Na forma da normativa administrativa citada, os valores de IPI não recuperáveis compõem o custo de aquisição para fins de creditamento do PIS/COFINS, pois “como o IPI relativo à aquisição de bens para revenda não é recuperável, uma vez que a consulente afirma não estar enquadrada no conceito de estabelecimento industrial e nem no conceito de estabelecimento equiparado a industrial, o valor a esse título destacado constituí custo do revendedor. Consequentemente, o IPI destacado pelos seus fornecedores nas notas fiscais de venda poderá ser computado no cálculo do crédito da Contribuição para o PIS/Pasep e da Cofins” (Solução de Consulta COSIT 579/17).

Desde a disciplina da LC 70/91, o IPI incidente na operação de venda não integra a base de cálculo daquelas contribuições para os contribuintes de direito daqueles tributos (art. 2º, a), o que agora ganha esquadro nas Leis 9.718/98 e nas Leis 10.637/02 e 10.833/03, e, por referência, no art. 12, § 4º, do Decreto-Lei 1.598/77. A própria Administração Fazendária milita na mesma direção, conforme Solução de Consulta COSIT 03/19:

ESCRITURAÇÃO FISCAL DIGITAL DE RETENÇÕES E OUTRAS INFORMAÇÕES FISCAIS (EFD-REINF). CONCEITO DE FATURAMENTO. Para efeito de cumprimento da obrigação acessória prevista no art. 2º, § 1º, inciso I, da Instrução Normativa RFB nº 1701, de 2017, o conceito de faturamento corresponde à receita bruta definida no art. 12 do Decreto-Lei nº 1.598, de 1977, com redação dada pela Lei nº 12.973, de 2014. RECEITA BRUTA. IPI E ICMS-SUBSTITUIÇÃO TRIBUTÁRIA. NÃO INCLUSÃO. O IPI e o ICMS-Substituição Tributária não integram a Receita Bruta de que trata o art. 12 do Decreto-Lei nº 1.598, de 1977, com redação dada pela Lei nº 12.973, de 2014. SOLUÇÃO DE CONSULTA VINCULADA PARCIALMENTE À SOLUÇÃO DE CONSULTA COSIT Nº 164, DE 25/06/2014, E À SOLUÇÃO DE CONSULTA COSIT Nº 488, DE 26/09/2017. Dispositivos Legais: art. 12 do Decreto-Lei nº 1.598, de 1977, com redação dada pela Lei nº 12.973, de 2014; Instrução Normativa RFB 1.701, de 2017, art. 2º, § 1º-A, Parecer Normativo CST nº 77, de 1986.
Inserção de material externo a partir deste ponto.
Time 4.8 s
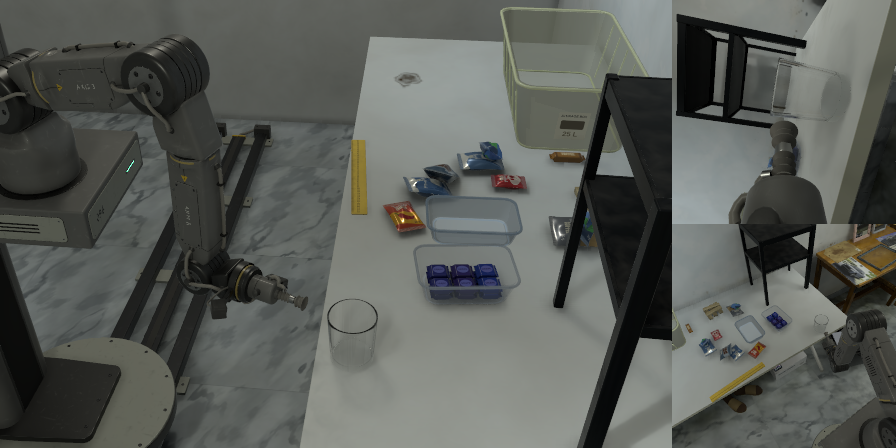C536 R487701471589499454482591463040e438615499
Ou seja. Ainda que o IPI não componha a base de cálculo do PIS/COFINS devido pelo contribuinte de direito ou pelo responsável tributário daquele imposto (o industrial, por exemplo), o adquirente daquele produto poderá considerar como custo de aquisição tanto o seu preço quanto o valor do IPI incidente na sua saída – até porque é efetivamente custo enfrentado pelo adquirente.

Não se tem aqui parametrização entre a base de cálculo das contribuições apurada pelo industrial, enquanto agente anterior da cadeia econômica (o preço do produto, excluído o IPI), e a base de cálculo para fins de crédito de PIS/COFINS pelo adquirente para revenda (o preço do produto mais os valores de IPI incidentes), sem que com isso se repute qualquer ilegalidade ou assimetria. Admitida a situação para o IPI, não se vê o porquê de, em sede exclusivamente administrativa, refutar igual tratamento para o ICMS, também um custo para o adquirente da mercadoria, dada a transferência do ônus financeiro e o caráter translativo enquanto tributo indireto.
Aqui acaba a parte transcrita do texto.